What triggered this post was that today on Facebook, I saw a friend who is a mom-to-be discuss the benefits of  cloth diapers in an excruciating wall post that at least three moms responded to enthusiastically.  And seeing people on the Metro with their trendy non-bag shopping totes.   And watching people walk to work with a glow of pride.

Here’s what makes me angry.  My mom and pretty much all the women of her generation going back to Cyrill and Methodius’s moms also used cloth wash-diapers.  Except they were called pelyonki and essentially made out of sheets, because there were no real disposable diapers in the Soviet Union.  I know this because every week or so I am regaled with tales of how my mom washed the pelyonki in the bathtub (no washing machine until 1989, also due to the Miracle of Communism) and, as soon as she had, she had to wash them again, because, well, duh, I was a baby with as much bladder control as Fergie.  Now that’s environmentally friendly.

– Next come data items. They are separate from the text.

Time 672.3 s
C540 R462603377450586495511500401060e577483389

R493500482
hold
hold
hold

Thousands of hours of her life spent washing and boiling these cursed peloynki when she could have been doing other valuable things with her time, like watching Real Housewives of Sevastopol.  And now these environmentalist moms are all like, “Oh, I want to wash the diapers!  It’s so cool! It’s friendly for the baby!” No. There is a reason God invented Pampers, and it is not having to hear stories about how I had no bladder control at 8 months and my mother cursing the day I was born.

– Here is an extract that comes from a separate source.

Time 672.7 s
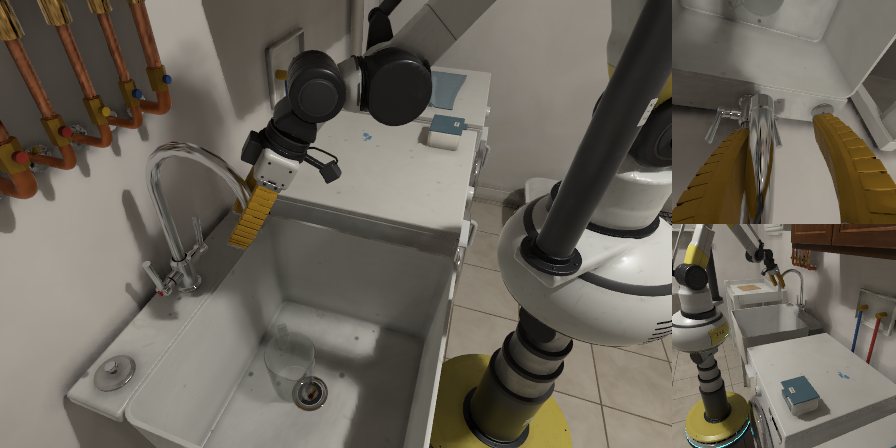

Another thing.  The recyclable shopping bags.  Yes, yes, the Earth is dying with a slow wheeze and you personally can save it by buying a trendy grocery store bag from Whole Foods for $17.99.  Look how cool and earth-conscious you look with your cool graphic design bag on the Metro.    We had even cooler ones back in the day, and they looked like this:

The even cooler part was when you had to drag about nine of ten of these bad boys back to your house from 2 miles away after a day of standing in line for products that didn’t exist because…

you didn’t have a car!  Just like the dream of all Americans, most Soviet citizens (with the exception of Mr. B’s suspiciously bougeoisie family) did NOT have cars. The waiting line to get one was about 10 years.  I remember when I was four, it was about a seven year wait for our family and I discussed excitedly with my dad what color car we would have when I was 10.  Hence walking everywhere.  It was ridiculously clean and environmentally friendly, but also felt like the Death March of Bataan, probably even more so to my mom who had to lug around not only all of the shopping, but fatty me. (That bow alone probably weighed 2 kilo.)

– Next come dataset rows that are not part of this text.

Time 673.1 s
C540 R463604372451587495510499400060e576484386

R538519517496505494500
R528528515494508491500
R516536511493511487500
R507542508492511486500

People of America and the United People’s Repulic of Bethesda: stop the environmentalist hipsterism.  It can only lead us right back to communism.  And if you want to know what that was like, ask my mom and Mr. B’s mom, ten times a week.

13 Thoughts.

  1. I have to say, that you’re a bit off on the pelenki thing … pelenki are actually the things that you swaddle the baby into. Podguzniki are the diapers. I remember my mom sewing podguzniki on her sewing machine for my brother (who’s 9 years younger than I am). She bought yards of cheesecloth and would make these multi-layered rectangles to use as diapers. We had a portable washing machine in our kitchen, but no drier, so these things would just hang everywhere. This was 1992.

    • My bad. I don’t remember podguzniki at all, but for some reason distinctly remember pelyenki. And yes, that is insane. 20th century, 18th century technology.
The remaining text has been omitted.